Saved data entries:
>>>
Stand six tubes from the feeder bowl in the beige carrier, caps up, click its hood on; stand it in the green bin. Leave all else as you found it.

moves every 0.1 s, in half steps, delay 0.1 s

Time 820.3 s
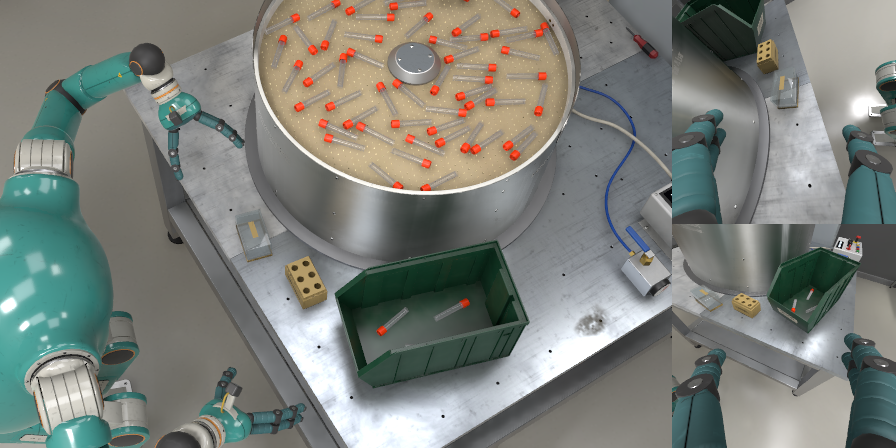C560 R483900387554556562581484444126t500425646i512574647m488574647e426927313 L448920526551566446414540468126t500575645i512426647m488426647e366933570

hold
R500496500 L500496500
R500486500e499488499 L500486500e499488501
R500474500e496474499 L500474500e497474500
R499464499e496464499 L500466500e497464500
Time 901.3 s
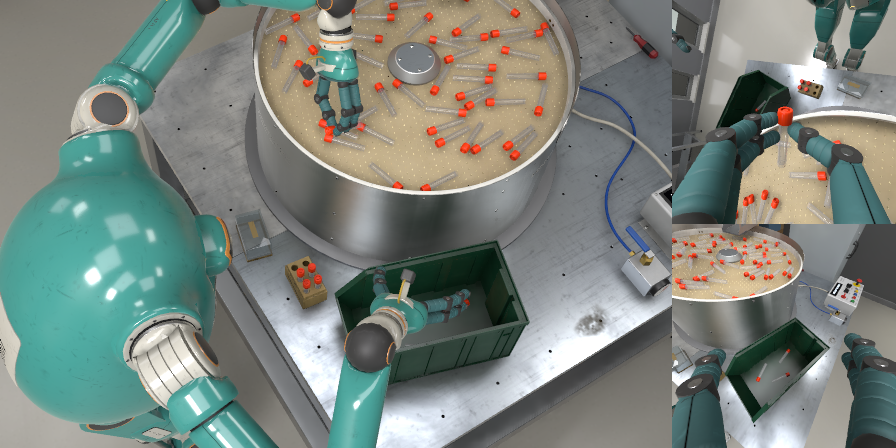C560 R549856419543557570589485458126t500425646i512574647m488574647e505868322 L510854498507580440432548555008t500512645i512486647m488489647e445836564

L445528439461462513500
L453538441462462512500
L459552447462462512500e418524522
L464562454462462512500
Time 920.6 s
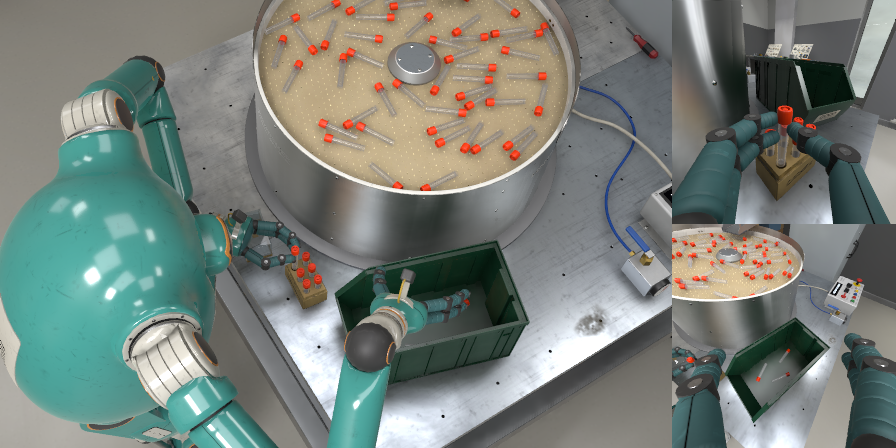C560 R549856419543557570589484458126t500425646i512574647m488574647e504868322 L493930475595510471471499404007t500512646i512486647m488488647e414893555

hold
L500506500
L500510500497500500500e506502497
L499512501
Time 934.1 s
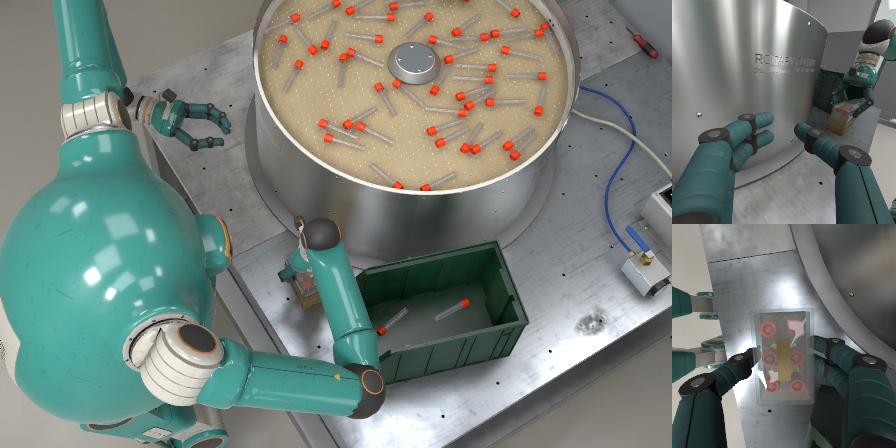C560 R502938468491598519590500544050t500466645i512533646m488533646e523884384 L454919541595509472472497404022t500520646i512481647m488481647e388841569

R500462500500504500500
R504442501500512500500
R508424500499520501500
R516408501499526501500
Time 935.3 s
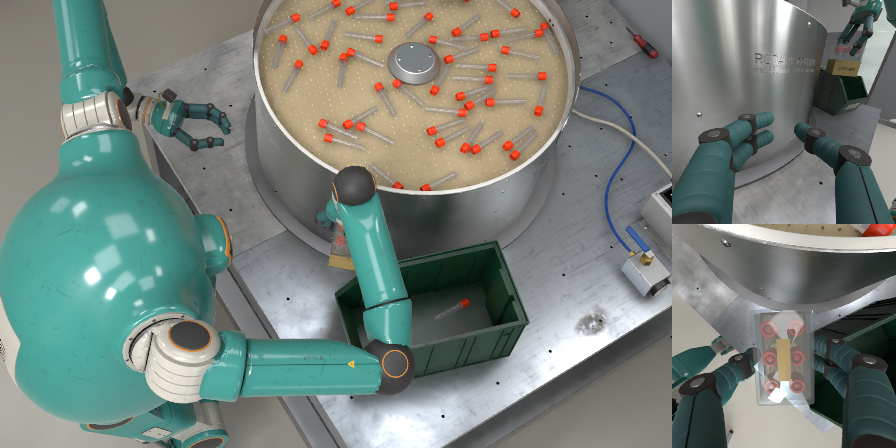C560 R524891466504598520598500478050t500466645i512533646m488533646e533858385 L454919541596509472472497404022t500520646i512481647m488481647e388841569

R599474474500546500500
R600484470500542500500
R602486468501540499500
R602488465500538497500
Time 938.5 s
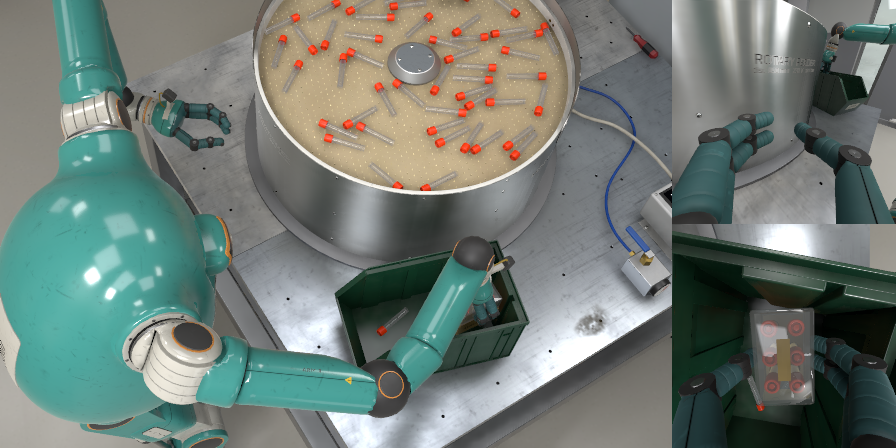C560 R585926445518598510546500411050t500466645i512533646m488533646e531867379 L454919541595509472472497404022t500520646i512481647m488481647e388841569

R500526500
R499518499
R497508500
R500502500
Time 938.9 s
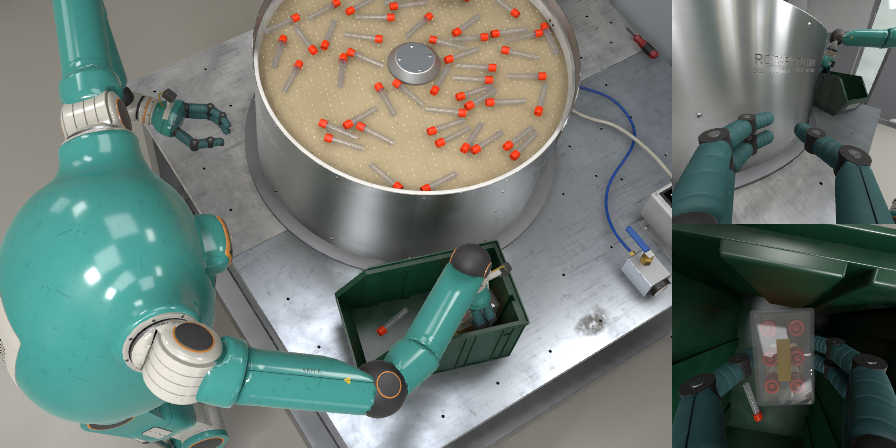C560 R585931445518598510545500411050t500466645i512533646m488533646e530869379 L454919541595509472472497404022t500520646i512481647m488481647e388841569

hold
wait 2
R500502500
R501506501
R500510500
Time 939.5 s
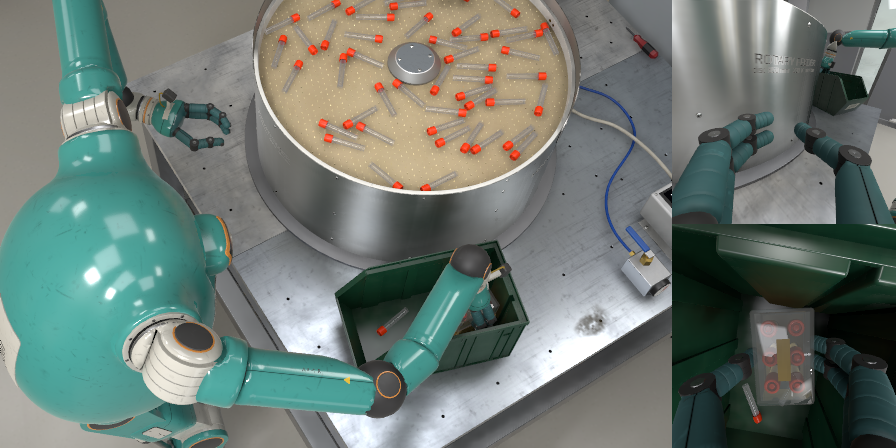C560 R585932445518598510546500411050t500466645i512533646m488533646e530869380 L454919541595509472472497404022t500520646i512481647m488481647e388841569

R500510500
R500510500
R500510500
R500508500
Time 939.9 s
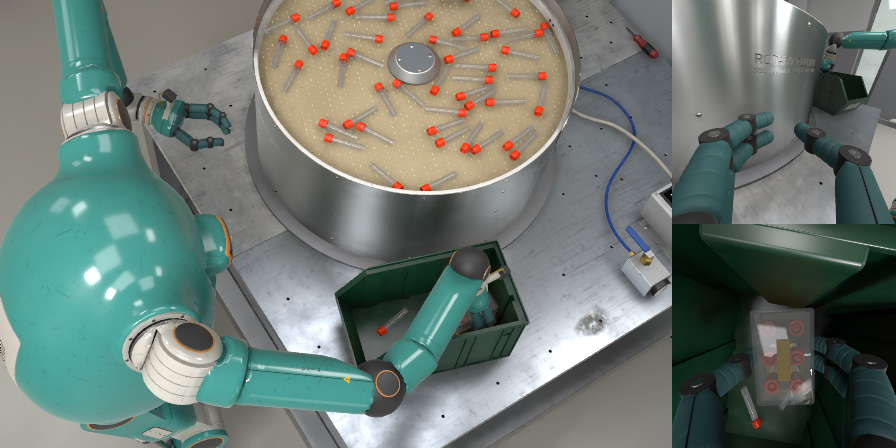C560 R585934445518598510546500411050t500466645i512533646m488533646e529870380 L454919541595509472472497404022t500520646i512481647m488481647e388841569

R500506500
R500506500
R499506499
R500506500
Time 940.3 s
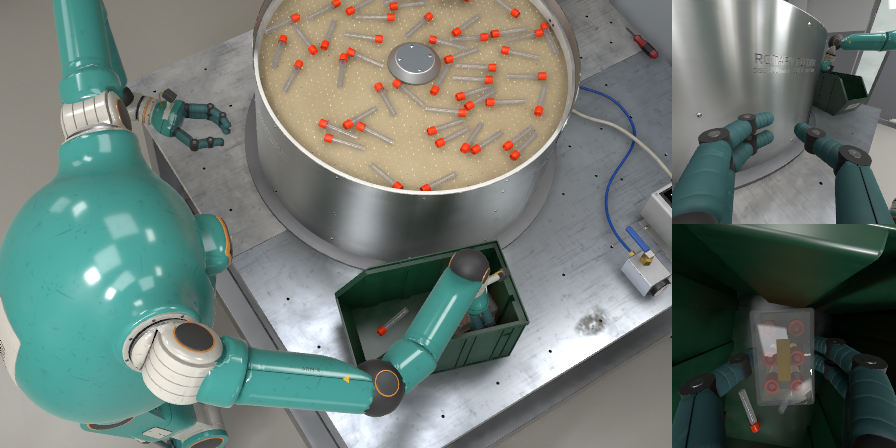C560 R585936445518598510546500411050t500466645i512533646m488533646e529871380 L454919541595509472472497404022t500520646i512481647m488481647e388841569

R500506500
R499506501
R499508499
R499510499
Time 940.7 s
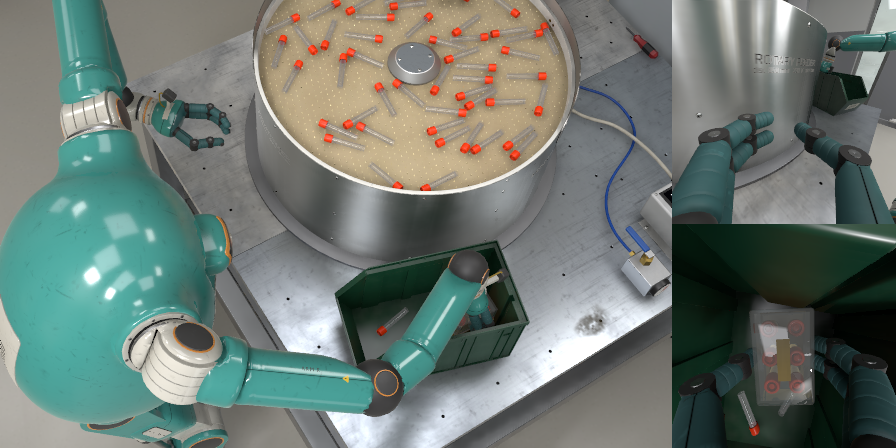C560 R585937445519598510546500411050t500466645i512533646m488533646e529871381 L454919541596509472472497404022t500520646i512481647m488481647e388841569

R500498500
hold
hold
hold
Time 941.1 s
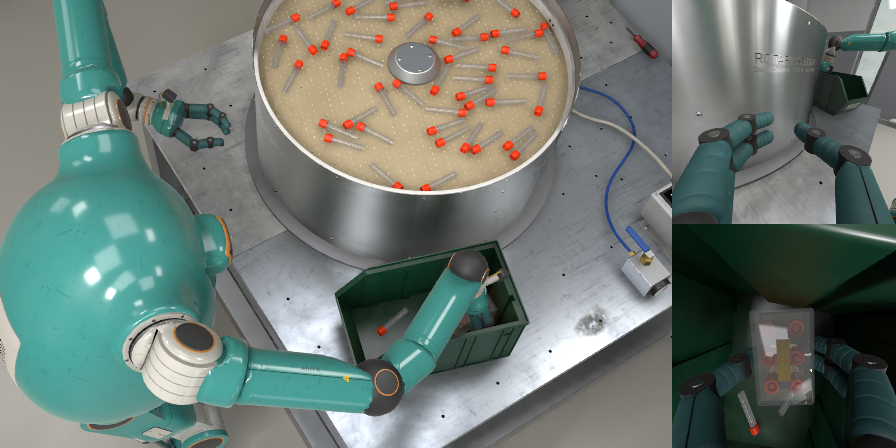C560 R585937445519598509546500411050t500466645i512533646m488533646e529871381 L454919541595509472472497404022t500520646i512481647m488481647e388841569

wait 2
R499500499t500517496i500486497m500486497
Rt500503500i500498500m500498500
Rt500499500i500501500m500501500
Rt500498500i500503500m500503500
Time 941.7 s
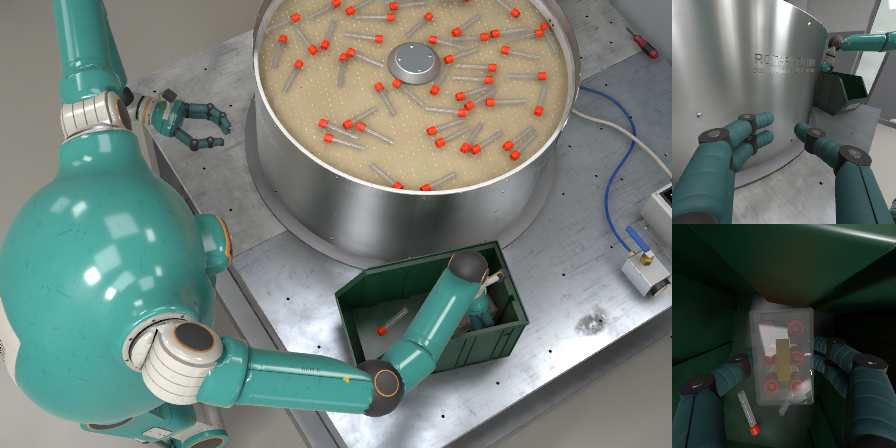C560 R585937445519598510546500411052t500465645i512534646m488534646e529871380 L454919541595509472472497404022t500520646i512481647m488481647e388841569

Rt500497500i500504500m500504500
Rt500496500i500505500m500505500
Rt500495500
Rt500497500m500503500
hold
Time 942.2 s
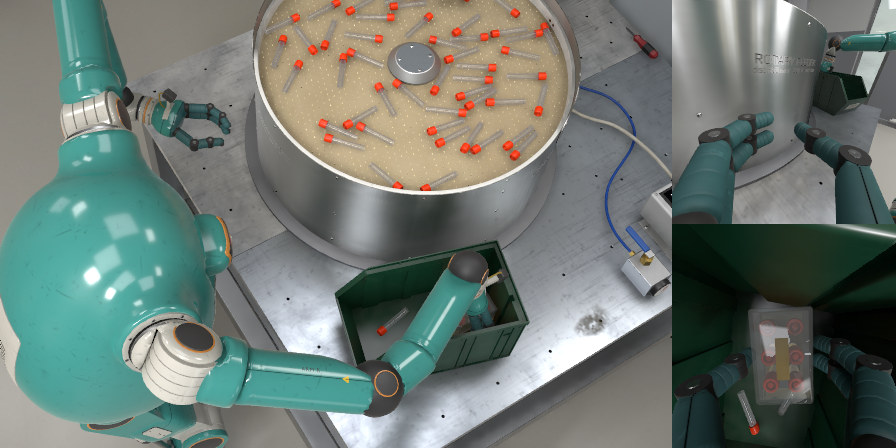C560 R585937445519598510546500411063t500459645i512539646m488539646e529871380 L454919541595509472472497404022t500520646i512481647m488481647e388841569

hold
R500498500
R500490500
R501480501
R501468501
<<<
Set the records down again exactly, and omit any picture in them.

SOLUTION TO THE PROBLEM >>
Stand six tubes from the feeder bowl in the beige carrier, caps up, click its hood on; stand it in the green bin. Leave all else as you found it.

moves every 0.1 s, in half steps, delay 0.1 s

Time 820.3 s
C560 R483900387554556562581484444126t500425646i512574647m488574647e426927313 L448920526551566446414540468126t500575645i512426647m488426647e366933570

hold
R500496500 L500496500
R500486500e499488499 L500486500e499488501
R500474500e496474499 L500474500e497474500
R499464499e496464499 L500466500e497464500
Time 901.3 s
C560 R549856419543557570589485458126t500425646i512574647m488574647e505868322 L510854498507580440432548555008t500512645i512486647m488489647e445836564

L445528439461462513500
L453538441462462512500
L459552447462462512500e418524522
L464562454462462512500
Time 920.6 s
C560 R549856419543557570589484458126t500425646i512574647m488574647e504868322 L493930475595510471471499404007t500512646i512486647m488488647e414893555

hold
L500506500
L500510500497500500500e506502497
L499512501
Time 934.1 s
C560 R502938468491598519590500544050t500466645i512533646m488533646e523884384 L454919541595509472472497404022t500520646i512481647m488481647e388841569

R500462500500504500500
R504442501500512500500
R508424500499520501500
R516408501499526501500
Time 935.3 s
C560 R524891466504598520598500478050t500466645i512533646m488533646e533858385 L454919541596509472472497404022t500520646i512481647m488481647e388841569

R599474474500546500500
R600484470500542500500
R602486468501540499500
R602488465500538497500
Time 938.5 s
C560 R585926445518598510546500411050t500466645i512533646m488533646e531867379 L454919541595509472472497404022t500520646i512481647m488481647e388841569

R500526500
R499518499
R497508500
R500502500
Time 938.9 s
C560 R585931445518598510545500411050t500466645i512533646m488533646e530869379 L454919541595509472472497404022t500520646i512481647m488481647e388841569

hold
wait 2
R500502500
R501506501
R500510500
Time 939.5 s
C560 R585932445518598510546500411050t500466645i512533646m488533646e530869380 L454919541595509472472497404022t500520646i512481647m488481647e388841569

R500510500
R500510500
R500510500
R500508500
Time 939.9 s
C560 R585934445518598510546500411050t500466645i512533646m488533646e529870380 L454919541595509472472497404022t500520646i512481647m488481647e388841569

R500506500
R500506500
R499506499
R500506500
Time 940.3 s
C560 R585936445518598510546500411050t500466645i512533646m488533646e529871380 L454919541595509472472497404022t500520646i512481647m488481647e388841569

R500506500
R499506501
R499508499
R499510499
Time 940.7 s
C560 R585937445519598510546500411050t500466645i512533646m488533646e529871381 L454919541596509472472497404022t500520646i512481647m488481647e388841569

R500498500
hold
hold
hold
Time 941.1 s
C560 R585937445519598509546500411050t500466645i512533646m488533646e529871381 L454919541595509472472497404022t500520646i512481647m488481647e388841569

wait 2
R499500499t500517496i500486497m500486497
Rt500503500i500498500m500498500
Rt500499500i500501500m500501500
Rt500498500i500503500m500503500
Time 941.7 s
C560 R585937445519598510546500411052t500465645i512534646m488534646e529871380 L454919541595509472472497404022t500520646i512481647m488481647e388841569

Rt500497500i500504500m500504500
Rt500496500i500505500m500505500
Rt500495500
Rt500497500m500503500
hold
Time 942.2 s
C560 R585937445519598510546500411063t500459645i512539646m488539646e529871380 L454919541595509472472497404022t500520646i512481647m488481647e388841569

hold
R500498500
R500490500
R501480501
R501468501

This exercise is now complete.